Hollywood’s giant fire-breathing monsters with extra limbs, bugs the size of skyscrapers, giant squids that can walk around on land – they would probably have a pretty easy time surviving. So why don’t they exist?

1. Designs have plasticity (flexibility) within certain limits. Plasticity is the ability for trait to change based on environmental conditions.

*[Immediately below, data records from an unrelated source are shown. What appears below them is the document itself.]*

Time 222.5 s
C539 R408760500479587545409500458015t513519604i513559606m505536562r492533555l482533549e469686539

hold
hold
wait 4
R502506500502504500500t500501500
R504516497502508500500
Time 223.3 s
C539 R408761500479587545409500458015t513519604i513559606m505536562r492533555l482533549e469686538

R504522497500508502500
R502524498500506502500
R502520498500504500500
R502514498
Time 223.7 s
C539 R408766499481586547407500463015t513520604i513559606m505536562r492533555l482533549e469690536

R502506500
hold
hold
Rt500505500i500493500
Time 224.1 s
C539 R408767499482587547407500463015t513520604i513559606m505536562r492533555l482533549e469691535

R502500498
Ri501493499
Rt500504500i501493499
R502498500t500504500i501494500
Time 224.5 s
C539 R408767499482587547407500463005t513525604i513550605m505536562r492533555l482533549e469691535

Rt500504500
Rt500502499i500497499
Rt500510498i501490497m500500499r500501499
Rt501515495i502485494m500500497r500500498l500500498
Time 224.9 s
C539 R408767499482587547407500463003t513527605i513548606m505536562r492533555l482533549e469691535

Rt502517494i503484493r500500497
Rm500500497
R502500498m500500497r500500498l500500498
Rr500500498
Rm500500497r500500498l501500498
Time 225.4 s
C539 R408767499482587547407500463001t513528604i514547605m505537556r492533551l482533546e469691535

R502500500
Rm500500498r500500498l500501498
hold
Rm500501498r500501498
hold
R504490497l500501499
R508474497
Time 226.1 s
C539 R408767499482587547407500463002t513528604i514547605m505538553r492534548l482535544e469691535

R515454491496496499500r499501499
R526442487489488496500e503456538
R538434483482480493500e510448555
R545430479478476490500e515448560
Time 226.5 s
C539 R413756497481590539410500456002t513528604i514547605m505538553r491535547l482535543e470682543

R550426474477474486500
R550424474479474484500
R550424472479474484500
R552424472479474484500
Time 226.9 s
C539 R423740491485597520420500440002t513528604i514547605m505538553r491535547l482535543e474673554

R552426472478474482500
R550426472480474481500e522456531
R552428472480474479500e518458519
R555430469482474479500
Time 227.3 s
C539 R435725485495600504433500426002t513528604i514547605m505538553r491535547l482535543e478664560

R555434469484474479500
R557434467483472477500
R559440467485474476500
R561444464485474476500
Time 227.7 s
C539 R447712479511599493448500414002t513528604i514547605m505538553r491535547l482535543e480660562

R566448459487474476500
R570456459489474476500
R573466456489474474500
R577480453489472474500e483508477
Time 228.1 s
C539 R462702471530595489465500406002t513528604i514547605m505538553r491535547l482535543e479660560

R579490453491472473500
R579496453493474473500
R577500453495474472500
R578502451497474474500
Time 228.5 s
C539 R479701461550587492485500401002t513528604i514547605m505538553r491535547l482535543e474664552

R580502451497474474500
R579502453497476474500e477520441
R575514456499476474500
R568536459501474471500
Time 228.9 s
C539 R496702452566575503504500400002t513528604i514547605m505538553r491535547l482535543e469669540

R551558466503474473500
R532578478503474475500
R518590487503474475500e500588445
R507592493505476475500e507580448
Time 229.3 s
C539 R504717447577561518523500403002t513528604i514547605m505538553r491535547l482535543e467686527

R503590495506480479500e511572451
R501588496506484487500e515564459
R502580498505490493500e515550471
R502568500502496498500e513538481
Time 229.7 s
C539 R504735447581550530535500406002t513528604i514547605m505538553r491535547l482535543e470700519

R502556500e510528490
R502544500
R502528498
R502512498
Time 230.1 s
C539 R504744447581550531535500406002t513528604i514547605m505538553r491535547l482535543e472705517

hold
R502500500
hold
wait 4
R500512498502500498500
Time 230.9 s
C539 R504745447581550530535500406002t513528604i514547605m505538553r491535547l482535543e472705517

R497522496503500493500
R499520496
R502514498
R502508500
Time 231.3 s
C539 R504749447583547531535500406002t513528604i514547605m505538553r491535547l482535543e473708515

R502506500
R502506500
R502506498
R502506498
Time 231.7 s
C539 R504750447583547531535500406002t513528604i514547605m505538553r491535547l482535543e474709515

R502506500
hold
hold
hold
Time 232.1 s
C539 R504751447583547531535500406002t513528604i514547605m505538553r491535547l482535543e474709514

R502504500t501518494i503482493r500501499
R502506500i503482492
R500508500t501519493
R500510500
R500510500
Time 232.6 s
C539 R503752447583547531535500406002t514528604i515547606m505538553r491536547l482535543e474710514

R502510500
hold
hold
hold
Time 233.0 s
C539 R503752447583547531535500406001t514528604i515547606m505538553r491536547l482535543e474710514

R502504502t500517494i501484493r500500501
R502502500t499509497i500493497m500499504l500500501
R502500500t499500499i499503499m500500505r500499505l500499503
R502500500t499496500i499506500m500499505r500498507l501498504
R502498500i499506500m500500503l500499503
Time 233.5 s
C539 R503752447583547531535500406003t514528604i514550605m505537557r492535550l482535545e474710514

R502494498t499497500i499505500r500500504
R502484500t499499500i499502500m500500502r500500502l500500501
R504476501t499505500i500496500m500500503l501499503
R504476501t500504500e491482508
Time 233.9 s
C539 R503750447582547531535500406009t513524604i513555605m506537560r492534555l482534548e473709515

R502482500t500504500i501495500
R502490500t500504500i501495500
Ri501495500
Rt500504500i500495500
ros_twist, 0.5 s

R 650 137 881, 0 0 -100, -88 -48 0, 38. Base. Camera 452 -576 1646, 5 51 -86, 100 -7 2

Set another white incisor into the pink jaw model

   • • 1. Amphibians like frogs and toads grow throughout their whole lives. The rate at which they grow is dependent upon many factors including resource availability and space. However, even with infinite resources, time, and space, a frog could only ever get to be about the size of a dinner plate. This is because they have no supporting structures on their ventral side. If they were to become too large, they could not support their own internal organs.
     1. There’s never just one selective pressure; as you get better at one thing, you often have to sacrifice something else. Everything is based on compromise.
        1. Example: Giraffes have very long legs and necks which help them reach the tops of trees, avoid predation, and large necks are selected for in males to win fights against other males. However, these long necks require specialized vein systems in order to keep them alive while they drink, and even so they have to put themselves in an extremely vulnerable position to do so. Large males will often get on their knees in order to drink, making it much harder to get away should a predator approach.
        2. Environmental variability: Different environments demand different suites of adaptations, e.g. an animal can’t master terrestrial life without compromising aquatic life. A hippo is a comparatively slow swimmer compared to a killer whale, but much more versatile on land.
        3. Becoming larger to escape predation or to increase one’s competitive edge against other species requires multicellularity, cell specialization, and organ systems for transporting nutrients, water, energy sources and waste products between the outer and inner environment of the organism.
2. Energy
   1. Obtaining energy
3. For animals this means eating, but there are many different things out there to eat as well as ways of getting them and converting them into energy.
   • • 1. Generalists vs. Specialists: A generalist is good in everything, master of nothing. There are advantages to both, but few organisms can shift between being an effective generalist or specialist.
          1. Example: Corvids such as the jungle crow are opportunistic omnivores capable of eating a wide range of foods including fruits, insects, and human garbage. As such, they are widespread and can be found in most habitats across the globe, except for South America. Hummingbirds, like the sparkling violetear, live exclusively in North and South America and almost entirely in the tropics, with many being endemic to only small and very specific habitats. Hummingbirds are known for their unique bills which mirror the flowers from which they get their food. As a result, hummingbirds rarely have to compete for nectar with other animals because they are specifically suited to their local flowers. Even within hummingbirds, some species specialize in specific flowers that only they can get nectar from. Crows are in constant competition with other animals, many of which are better at getting specific food items than they are, but since they have so many options they can always find something to eat.
       2. Herbivores, Omnivores, and Carnivores
          1. Energy source variability: Different energy sources demand different, mostly incompatible adaptations to access them, e.g. evolutionary designs of plants vs. animals: no animal is able to photosynthesize, and no plants eat other organisms. Carnivorous plants kill insects but do so for a nitrogen supplement rather than a calorie source. Plants have systems for accessing the glucose from photosynthesis, but they have no mechanism for eating and internally digesting other organisms to obtain glucose. Another example: a lion can’t digest, much less chew, grasses like a cow (the interlocking canines do not allow lateral grinding movements), nor could a cow capture, kill and rip apart the flesh/meat of another herbivore (to begin with, a cow has no upper incisors or canine teeth).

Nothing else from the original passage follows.